7. The method according to claim 1, characterized in that, The statistical tables rendered and presented as interactive tables on the user interface include: In response to a user's trigger operation on the header field of the statistical table, the result set is rearranged in ascending or descending order according to the sorting rule corresponding to the trigger operation; In response to the user's download command, the result set is converted into a file in a preset format and pushed to the user's terminal; In response to a user's click on any statistical value in the statistical table, a detailed query request for the academic achievement corresponding to that statistical value is generated. Based on the detailed query request, a list of detailed bibliographic information is obtained and displayed on the user interface.

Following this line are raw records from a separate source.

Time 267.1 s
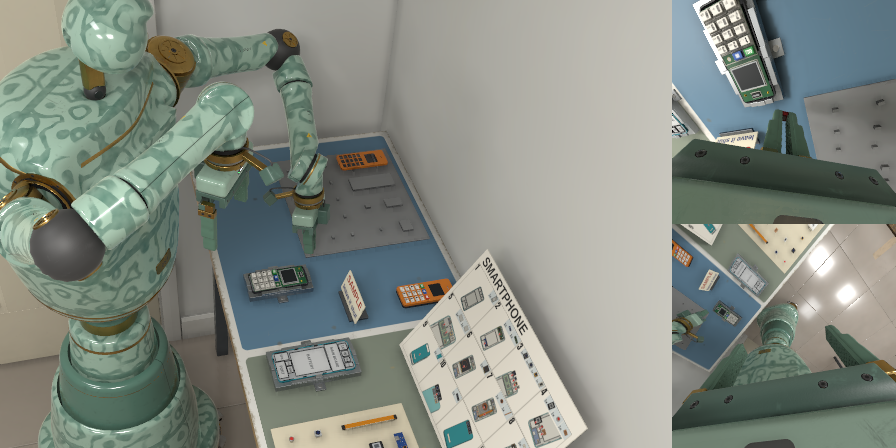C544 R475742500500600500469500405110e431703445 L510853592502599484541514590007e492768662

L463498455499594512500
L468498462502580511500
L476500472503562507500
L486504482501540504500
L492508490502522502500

8. A real-time statistical device for academic achievements, characterized in that, include: The user configuration parsing module is used to receive user configuration information, which includes: database type identifier, statistical dimension, search conditions and statistical indicators; The query builder module is used to dynamically generate SQL query statements that conform to the target database syntax specifications from user configuration information based on the preset metadata mapping relationship between statistical elements and database table structures. The SQL query statements include: SELECT clause, FROM clause, WHERE clause and GROUP BY clause. The generation process includes: converting statistical dimensions into grouping columns in the GROUP BY clause and SELECT clause of the SQL query statement; converting search conditions into matching conditions in the WHERE clause of the SQL query statement; and converting statistical indicators into aggregate functions in the SELECT clause of the SQL query statement. The query execution module is used to send the SQL query statement to the target database pointed to by the database type identifier, and the target database executes the SQL query statement to complete the grouping and aggregation calculation of the data; The result receiving module is used to receive the result set of grouping and aggregation calculations returned by the target database after the execution is completed; The result rendering module is used to push the result set to the front end, render it on the user interface and present it as an interactive statistical table.

9. An electronic device, comprising a memory and a processor, characterized in that, The memory stores a computer program, which, when executed by the processor, causes the processor to perform the steps of the real-time statistical method for academic achievements as described in any one of claims 1 to 7.

10. A computer-readable storage medium having a computer program stored thereon, characterized in that, When the program is executed by the processor, it implements the steps of the real-time statistical method for academic achievements as described in any one of claims 1 to 7.